Corinne had just finished a long, hard day at work. She was looking forward to enjoying a juicy leftover hamburger from last night’s dinner, but when she opened the fridge, she discovered they were all gone. Fuming, she plopped into her recliner, wrapped herself in a blanket, crossed her arms, and settled in for a good sulk.
Corinne reported that she felt guilty for pouting, but the next day realized that her self-contained pity party wasn’t all bad.
She said, “It was a non-violent way to combat my tiredness and frustration, no yelling, no recriminations involved, and I eventually ended up calming down enough to find something else to eat anyway. Happy ending.”
Corinne’s story reminded me of the first time Kim and I were in Miami. One of the main things I wanted to do was experience South Beach. Three minutes in to the only opportunity we had to spend time there, it started to downpour. The weather forecast indicated it would stay that way all day. We had no choice but to postpone our beach fun for another time.
As Kim drove through the city, raindrops raced across the windshield taunting me, and I sat in the passenger seat sulking. Like Corinne, I felt guilty for doing so. I am the guy who makes a living fighting Adultitis, and here I was smack dab in the middle of an Adultitis-riddled pity party. I should be able to let this roll right off me, I thought. I am a hippocrite of the highest order, I thought.
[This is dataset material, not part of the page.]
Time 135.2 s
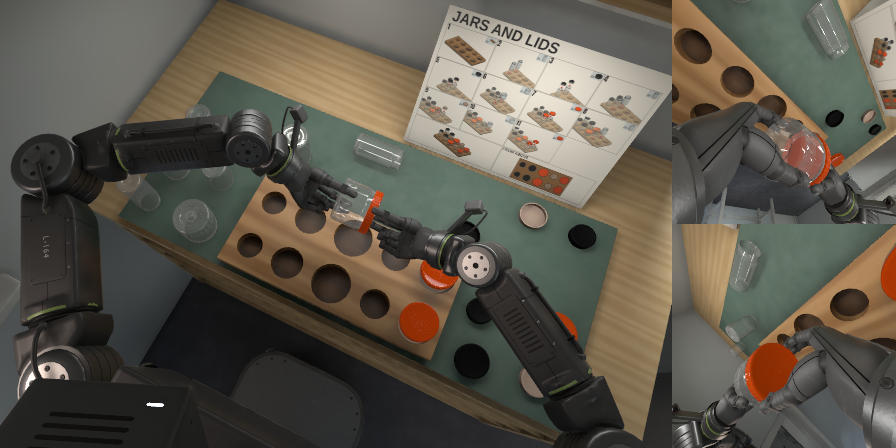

Then, in that moment, I decided to be kind to myself. I gave myself permission to sulk. I gave myself permission to be disappointed, to feel the hurt, and to entertain the thought that the universe had conspired against me to send rain clouds and ruin my day. As I sat there fuming, I threw myself a most extravagant pity party.
And after about fifteen minutes, I started to feel better. I was ready to start thinking about all the good things we were able to do in Miami, and how in the grand scheme of things, this little thunderstorm was as small as it gets. In the end, the change of plans only ruined about fifteen minutes, instead of the whole day.
I am all for being optimistic and positive thinking (I’m a Cubs fan, for goodness sakes!). But life is meant to be lived and it’s meant to be felt. Sometimes the feelings are joy and elation, sometimes they are disappointment and grief, but they are all a part of being truly alive. Putting on a happy face to mask some sadness is not all that different than using drugs and alcohol to numb a deep pain. The problem is that those feelings never really go away, and in many cases, they bubble up later with devastating consequence.
Don’t get me wrong; I don’t want to live in a world filled with Negative Nellies and Sulking Sams. But I think that it’s ok to experience the full spectrum of feeling alive, be it good, bad, or ugly. Be kind to yourself, and give yourself permission to be sad when you’re sad, hurt when you’re hurt, and disappointed when you’re disappointed. Those experience in the valley make the mountaintop moments all the more rich.
Sometimes a good sulk can be good for the soul.